Descriptions, and archivists who compile them, are not impartial or neutral. In archival science there have been important discussions on the theoretical and philosophical bases of the field. Often, postmodernism has been suggested as a preferred position (Cook 2001a; 2013; Tognoli and Guimarães 2010), and criticism have characterized it as “fashionable nonsense” (see Cook 2001b). For an introduction to postmodernism and the critics, see Aylesworth (2015). Postmodernism is one of many labels for different approaches to information science (among other fields). As such it deserves an independent article and debate. The question for the present article is the implication for the concept of description. About this issue Cook (2001a, 22–23) wrote:

Arrangement and description will accordingly concentrate less on physical record entities and groupings, which mean nothing for electronic media anyway, and develop instead (and share with researchers) enriched contextual understandings of the multiple interrelationships and uses of the records creation milieu, as well as incorporating related system documentation and functional metadata from the records' creator into archival descriptive tools.
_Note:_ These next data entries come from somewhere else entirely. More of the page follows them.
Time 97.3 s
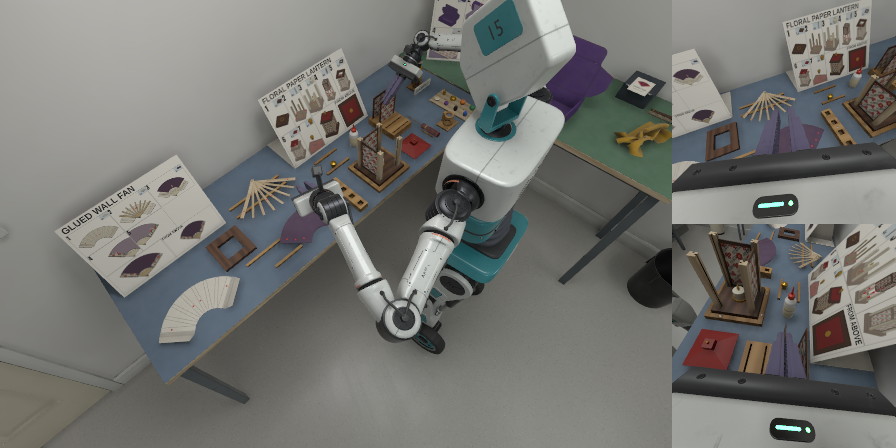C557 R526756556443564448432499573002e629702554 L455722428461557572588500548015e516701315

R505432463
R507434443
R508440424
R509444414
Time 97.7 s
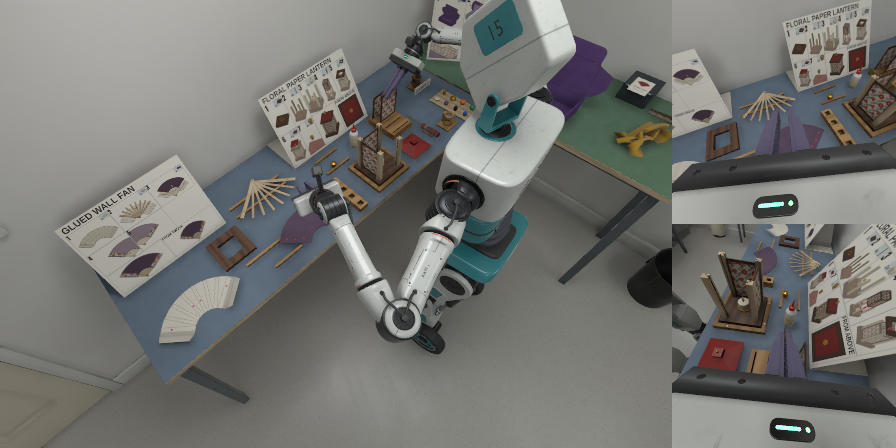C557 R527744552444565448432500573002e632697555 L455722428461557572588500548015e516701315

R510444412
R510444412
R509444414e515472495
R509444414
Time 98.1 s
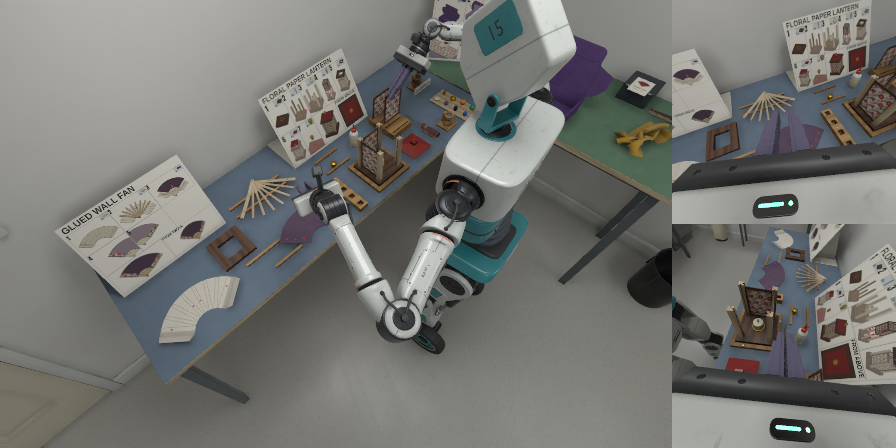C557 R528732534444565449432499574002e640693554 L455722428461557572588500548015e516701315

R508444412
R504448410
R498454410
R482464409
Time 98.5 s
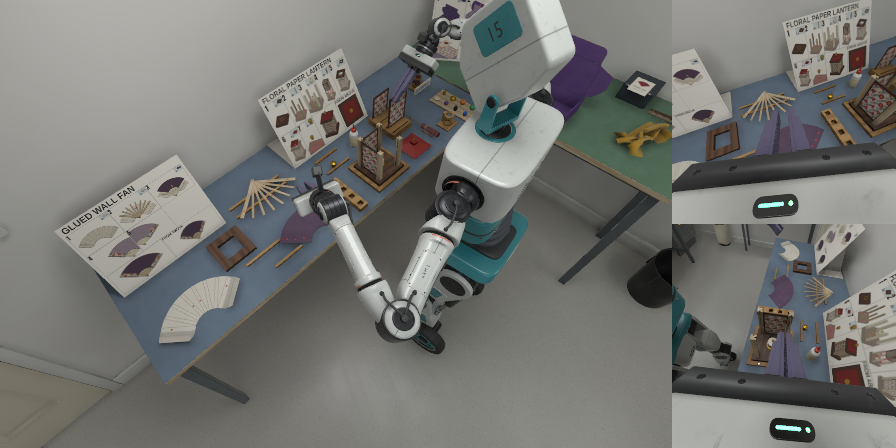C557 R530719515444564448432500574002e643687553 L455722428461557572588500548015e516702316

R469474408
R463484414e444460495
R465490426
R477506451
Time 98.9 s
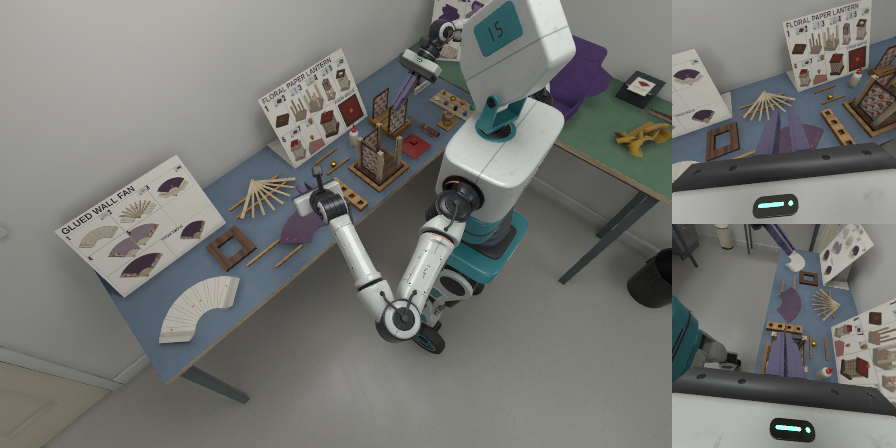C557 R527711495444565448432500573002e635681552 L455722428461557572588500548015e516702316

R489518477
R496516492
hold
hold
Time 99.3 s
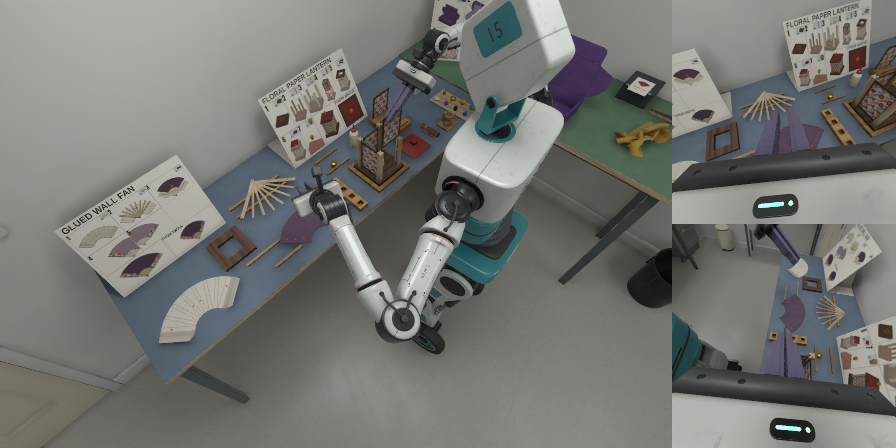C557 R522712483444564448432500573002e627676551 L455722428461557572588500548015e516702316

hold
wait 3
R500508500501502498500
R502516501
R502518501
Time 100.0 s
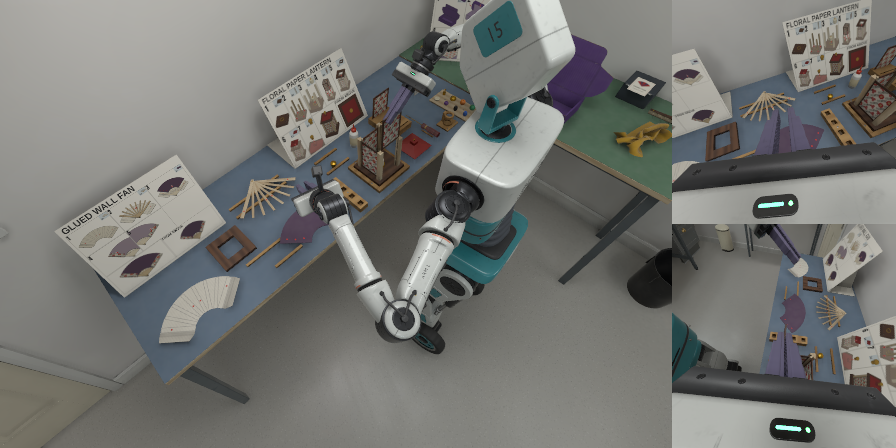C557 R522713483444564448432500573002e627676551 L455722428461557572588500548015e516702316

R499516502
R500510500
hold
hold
This view on document description is rather vague. It is opposed to what has formerly in this paper been termed “positivism”, and what in the conclusion are termed “empiricism” and “rationalism”, and is not specific in relation to what is there called “historicism”. Other interpretations of postmodernism are possible, for example, that it represents irrationality, but shall not be developed here. Similar to librarianship, archival science has developed standards for descriptions, including Encoded Archival Description (EAD) 20 and the General International Standard Archival Description, second edition (International Council on Archives 2000). Such standards reflect certain epistemological views, which, however, are not further analyzed in this study.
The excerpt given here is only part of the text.